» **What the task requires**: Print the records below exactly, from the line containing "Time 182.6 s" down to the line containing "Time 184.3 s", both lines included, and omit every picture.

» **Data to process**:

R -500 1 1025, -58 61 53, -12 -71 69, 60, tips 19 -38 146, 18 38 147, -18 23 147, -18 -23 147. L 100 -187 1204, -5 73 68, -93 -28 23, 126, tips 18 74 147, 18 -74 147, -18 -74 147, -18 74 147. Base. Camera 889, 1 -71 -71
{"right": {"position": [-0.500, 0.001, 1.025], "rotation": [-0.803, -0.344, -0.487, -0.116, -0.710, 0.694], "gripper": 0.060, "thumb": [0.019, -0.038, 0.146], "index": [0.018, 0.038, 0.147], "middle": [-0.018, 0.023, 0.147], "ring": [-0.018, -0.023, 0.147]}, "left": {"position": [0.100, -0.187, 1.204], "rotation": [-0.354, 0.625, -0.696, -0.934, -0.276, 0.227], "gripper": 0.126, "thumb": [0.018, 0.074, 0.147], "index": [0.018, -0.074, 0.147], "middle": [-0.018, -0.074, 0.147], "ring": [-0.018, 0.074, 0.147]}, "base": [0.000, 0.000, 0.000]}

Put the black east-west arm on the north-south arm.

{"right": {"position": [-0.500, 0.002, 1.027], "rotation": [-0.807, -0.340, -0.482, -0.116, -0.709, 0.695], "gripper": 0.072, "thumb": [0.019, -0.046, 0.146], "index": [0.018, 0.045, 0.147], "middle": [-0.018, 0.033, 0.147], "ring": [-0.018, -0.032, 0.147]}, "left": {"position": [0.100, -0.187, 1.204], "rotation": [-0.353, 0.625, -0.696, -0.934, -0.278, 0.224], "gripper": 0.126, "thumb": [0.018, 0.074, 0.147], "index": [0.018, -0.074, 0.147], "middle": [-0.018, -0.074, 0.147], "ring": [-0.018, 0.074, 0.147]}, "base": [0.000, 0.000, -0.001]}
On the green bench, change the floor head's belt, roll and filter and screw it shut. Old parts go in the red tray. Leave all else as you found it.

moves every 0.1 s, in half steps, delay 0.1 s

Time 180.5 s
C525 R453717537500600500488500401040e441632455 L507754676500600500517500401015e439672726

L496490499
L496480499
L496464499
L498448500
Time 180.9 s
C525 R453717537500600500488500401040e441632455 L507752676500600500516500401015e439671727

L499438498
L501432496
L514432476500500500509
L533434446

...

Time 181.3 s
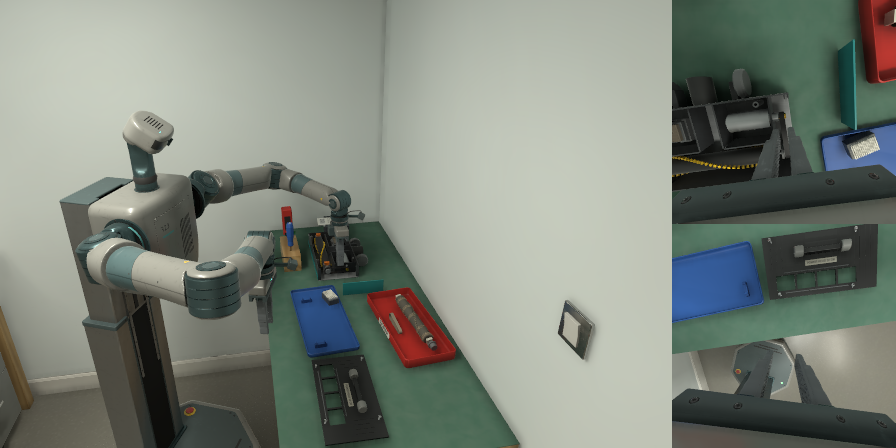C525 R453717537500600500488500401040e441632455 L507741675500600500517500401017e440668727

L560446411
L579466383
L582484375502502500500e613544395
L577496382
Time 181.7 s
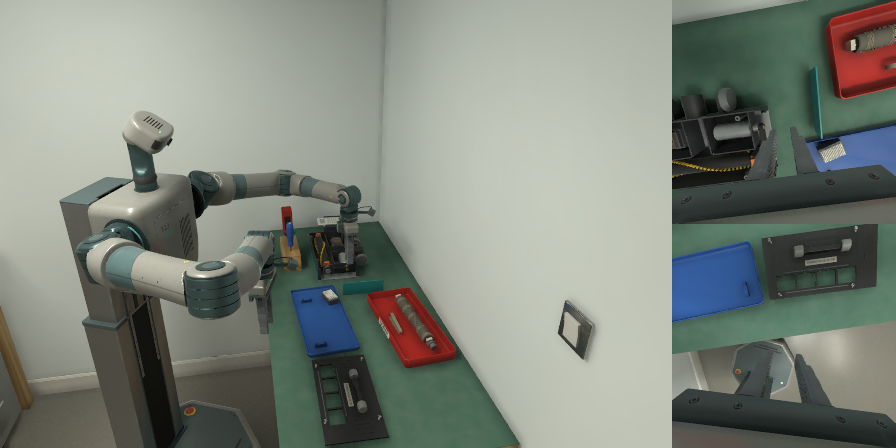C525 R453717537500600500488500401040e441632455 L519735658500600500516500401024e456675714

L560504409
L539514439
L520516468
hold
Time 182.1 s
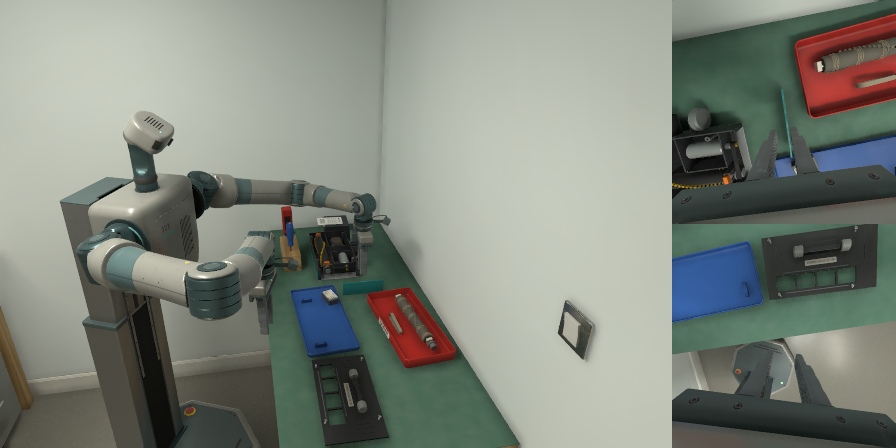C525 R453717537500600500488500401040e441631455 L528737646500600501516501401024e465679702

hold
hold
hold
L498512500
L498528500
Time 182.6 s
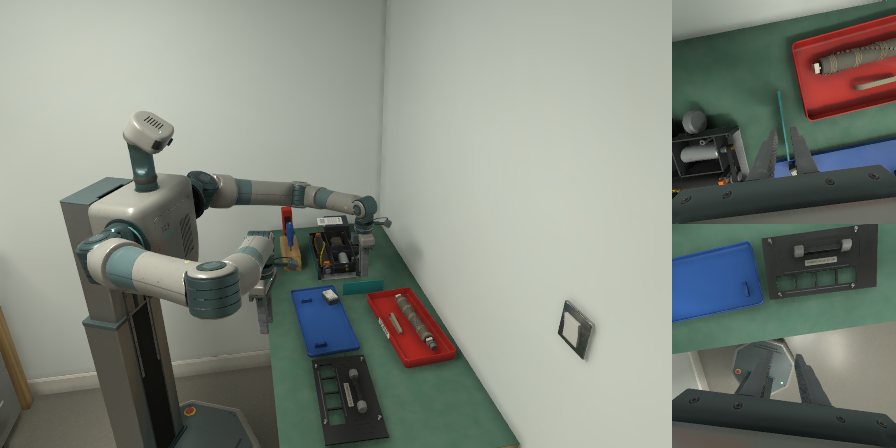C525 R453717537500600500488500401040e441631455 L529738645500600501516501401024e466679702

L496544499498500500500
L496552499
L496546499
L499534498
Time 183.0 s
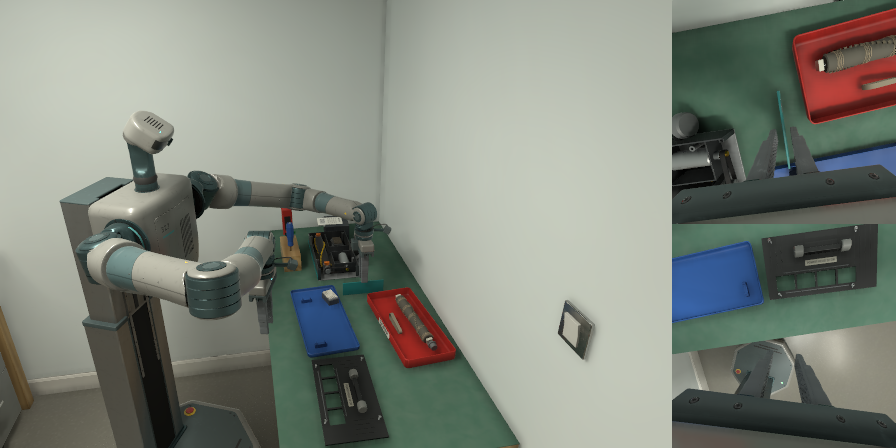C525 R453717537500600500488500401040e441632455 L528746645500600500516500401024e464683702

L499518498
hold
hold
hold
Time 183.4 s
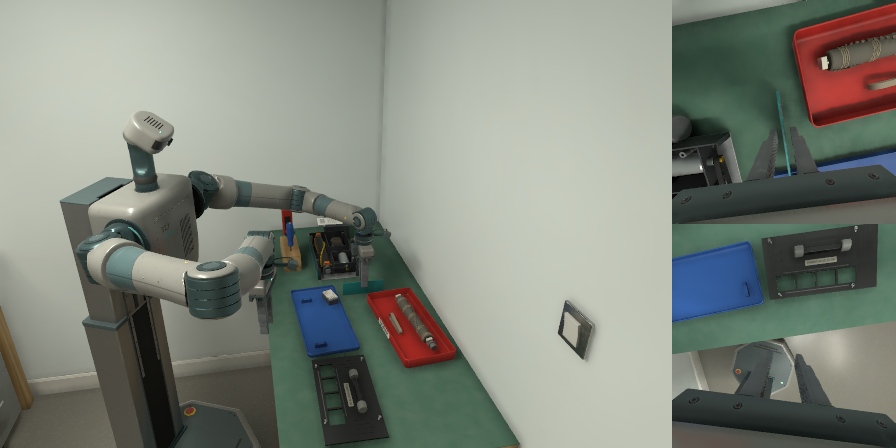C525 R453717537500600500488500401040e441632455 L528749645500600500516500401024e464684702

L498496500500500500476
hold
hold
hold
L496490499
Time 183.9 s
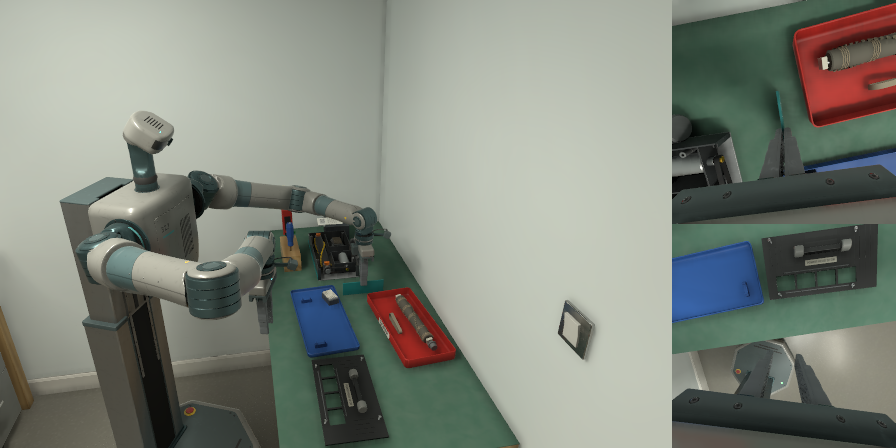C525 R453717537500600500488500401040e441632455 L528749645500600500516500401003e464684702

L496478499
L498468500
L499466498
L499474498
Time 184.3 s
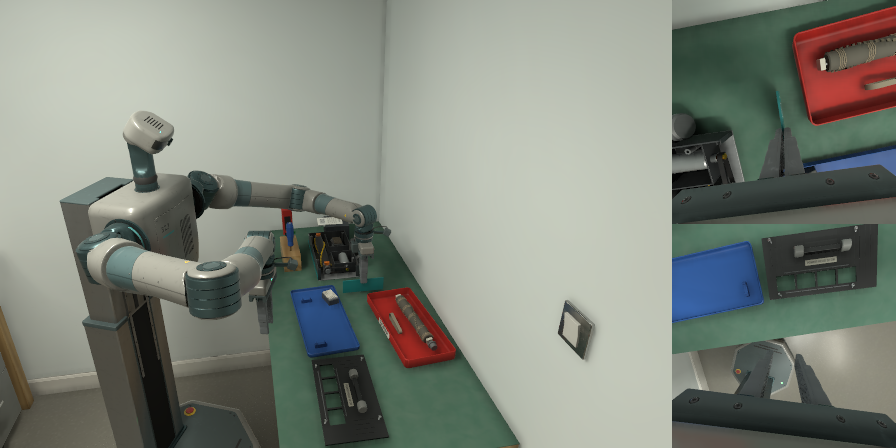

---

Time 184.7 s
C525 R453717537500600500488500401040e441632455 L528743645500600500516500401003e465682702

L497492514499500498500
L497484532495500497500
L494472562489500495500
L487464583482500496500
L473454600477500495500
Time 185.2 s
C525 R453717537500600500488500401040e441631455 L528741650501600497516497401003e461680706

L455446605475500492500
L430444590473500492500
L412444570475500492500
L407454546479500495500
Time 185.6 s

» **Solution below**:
Time 182.6 s
C525 R453717537500600500488500401040e441631455 L529738645500600501516501401024e466679702

L496544499498500500500
L496552499
L496546499
L499534498
Time 183.0 s
C525 R453717537500600500488500401040e441632455 L528746645500600500516500401024e464683702

L499518498
hold
hold
hold
Time 183.4 s
C525 R453717537500600500488500401040e441632455 L528749645500600500516500401024e464684702

L498496500500500500476
hold
hold
hold
L496490499
Time 183.9 s
C525 R453717537500600500488500401040e441632455 L528749645500600500516500401003e464684702

L496478499
L498468500
L499466498
L499474498
Time 184.3 s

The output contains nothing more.